UF Health Study Will Examine Drugs To Treat Coronavirus UK Variant
Researchers say they aren’t surprised by the coronavirus’s ability to mutate, but they are working on ways to stop the spread. UF Associate Professor of Pathology David A. Ostrov’s discovery about the UK variant has identified 40 candidate drugs that could serve as additional tools in the fight against COVID.

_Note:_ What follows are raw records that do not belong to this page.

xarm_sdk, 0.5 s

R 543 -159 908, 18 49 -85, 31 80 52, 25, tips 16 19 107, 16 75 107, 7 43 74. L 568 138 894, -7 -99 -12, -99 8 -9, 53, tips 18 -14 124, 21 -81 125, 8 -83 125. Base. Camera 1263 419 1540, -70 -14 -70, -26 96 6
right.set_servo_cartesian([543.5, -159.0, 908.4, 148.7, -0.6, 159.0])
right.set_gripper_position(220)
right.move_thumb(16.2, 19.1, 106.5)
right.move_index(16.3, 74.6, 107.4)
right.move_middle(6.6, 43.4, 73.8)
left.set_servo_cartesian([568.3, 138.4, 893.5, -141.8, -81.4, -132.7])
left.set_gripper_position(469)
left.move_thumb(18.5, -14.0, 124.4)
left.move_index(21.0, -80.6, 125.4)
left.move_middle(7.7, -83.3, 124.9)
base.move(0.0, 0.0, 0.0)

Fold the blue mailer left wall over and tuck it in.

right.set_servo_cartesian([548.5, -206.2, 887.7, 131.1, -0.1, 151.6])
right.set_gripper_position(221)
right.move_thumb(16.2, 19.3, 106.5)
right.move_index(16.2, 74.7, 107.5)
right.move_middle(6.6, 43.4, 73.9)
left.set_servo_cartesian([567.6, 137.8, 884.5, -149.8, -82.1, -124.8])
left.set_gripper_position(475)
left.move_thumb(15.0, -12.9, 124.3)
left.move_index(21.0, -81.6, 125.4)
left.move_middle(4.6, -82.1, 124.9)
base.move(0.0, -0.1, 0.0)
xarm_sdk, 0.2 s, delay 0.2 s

“It appeared to me that there was a pattern that no one else in the world has recognized,” Ostrov said. “Which is a pattern of three mutations in a part of the spike protein of the coronavirus, but not in the part that binds to the receptor in the coronavirus.”
Ostrov said the location of the pattern is why the variant spreads so fast. “Think of it like the legs of a tent. It appears to be affecting the legs of the tent of the virus. If you can take the tent down faster, that will allow you to set up camp, and then get down and move on faster than you would have otherwise. So the pattern is creating a situation where the pattern can collapse all the legs at the same time to make it replicate faster,” he said.
With this knowledge, Ostrov asked if any FDA-approved drugs might fit in the pocket that is present in the UK variant. “I modeled the UK variant, and then tried to use UF supercomputer to fit each one of more than 1200 drugs into that exact site, and then asked which are the ones that are most likely to fit there,” he said.